A tale of adaptation Diversity and stress responses in the haloalkaliphilic sulfur-oxidizing bacteria of the genus Thioalkalivibrio

Soda lakes are extreme environments with a pH of around 10 and salt concentrations up to saturation. Moreover, other factors might impose various types of stress on the microbial communities in soda lakes, including fluctuating salinities and temperatures, high UV radiation or the occurrence of heavy metals such as arsenic. Despite these harsh conditions, soda lakes support diverse microbial communities. One of the most abundant bacterial genera found in soda lakes is Thioalkalivibrio. Strains of this genus are obligate haloalkaliphilic chemolithoautotrophic sulfur-oxidizing bacteria that are grouped within the Gammaproteobacteria. Currently, there are more than 100 strains, but not all were affiliated to one of the ten described species by phylogenetic and phylogenomic analyses. Therefore, these taxonomic analyses were performed in this thesis and revealed in total 25 ‘genomic’ species within the genus Thioalkalivibrio and that the genus is not monophyletic.

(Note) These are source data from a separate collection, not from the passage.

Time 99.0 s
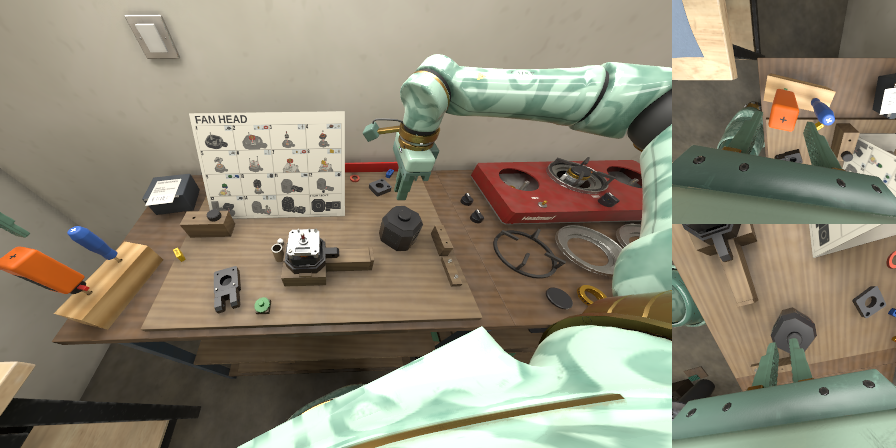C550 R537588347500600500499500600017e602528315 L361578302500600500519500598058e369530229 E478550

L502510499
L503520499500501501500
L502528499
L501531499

Furthermore, these extremophiles are perfectly adapted to the haloalkaline conditions, but only little is known on how they respond to the various other stressors present in soda lakes. To improve our understanding on their molecular and physiological response mechanisms to other stress factors, this thesis focuses on the stress that is induced by arsenite, low temperature and antibiotics using, amongst others, comparative sequence analysis and transcriptomics. Our results show that members of the genus Thioalkalivibrio are well equipped to thrive in the extreme environments of soda lakes, which allowed them to persist under multiple stressful conditions and to become a dominant community member in these lakes.